父にも何とか許しを得て白杉知之は改めて白杉知香と名乗り女の子としての生活をスタートする事になった。


次なる関門は病院で『性同一性障害』としての診断を受けて身体も女性に近づける治療を始める事である。


父に話した翌日の一月三日、知香は元日にはずみに教えてもらった無料通話アプリを使って雪菜とはずみに報告した。


[これからはともかだよ。おとうさんにも認めてもらった。]


早速二人から良かったねと返事が来て、三が日が明けたら病院に行くと報告した。


母・由美子と共にネットで性同一性障害[GID]の治療がどのようなものか、時間や金銭がどれだけ掛かるかなど調べてみて凡その事は分かったが具体的な答えは分からなかった。


とりあえず分かったのはGIDのための学会で作られたガイドラインというものがあって、専門の医師がそのガイドラインに副って適切な診断・治療を行う事が望ましいという事である。


両親にとってみれば大事な子供が性別違和の悩みに勇気を振り絞って打ち明けてくれたのだからきちんと将来のレールを引いてあげなければならない。


なのでそのガイドラインに副った治療をしてくれる県庁に近い病院に予約の電話を入れてみたが正月明けという事もあって当日の診察は出来ない様であった。


由美子も出来ればパートの仕事に穴を開けたくないし、知香も早く病院で診断を受けて学校に復帰したいと思っていたけれど無理を言う訳にもいかない。


そこで、先に知香の通う青葉台小学校に連絡した。


まだ冬休み中なので学校には僅かしか先生が居ない。


『六年一組の白杉さんですね。担任の佐藤に連絡を取りましょうか?』


知香は佐藤先生に対して良く思っていなかった。


苛めに対しても喧嘩両成敗とか言って苛めっ子を野放しにしていた。


なのに長期欠席をした知之にはほとんどフォローが無かった。


母のそばで電話でのやり取りを聞いていた知香は


(山本先生に連絡取ってと言って)


と囁いた。


『保健の山本ですか?今日学校に居りますので少々お待ちいただけますか?』


山本香奈子先生は黒川とやり合って怪我をした時に『誰にも言えない事があったら相談に来ていいからね。』と言ってくれていた。

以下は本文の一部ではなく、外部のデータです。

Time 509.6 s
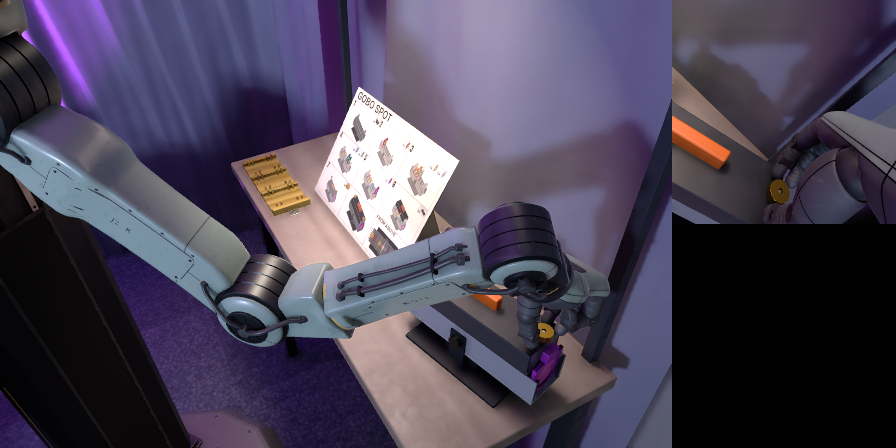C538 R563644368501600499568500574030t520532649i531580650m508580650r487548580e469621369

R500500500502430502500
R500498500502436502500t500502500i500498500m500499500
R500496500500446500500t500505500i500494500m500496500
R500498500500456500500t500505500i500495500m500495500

知香はその後すぐ相談をする事も無く不登校になってしまったので山本先生に申し訳ない気持ちもあった。


『お待たせいたしました、山本です。』


走ってきたのか、香奈子は息を切らしながら話した。


『お忙しいところ大変申し訳ございません、白杉と申します。』


『まあ、白杉君のおかあさん。』


『お世話になっております。実は知之の不登校の件なのですが、知之が是非山本先生とお話ししたいと申しまして。』


本来なら担任を差し置いて相談するのはいけないと思っていたが冬休み中であれば理由付けは出来る。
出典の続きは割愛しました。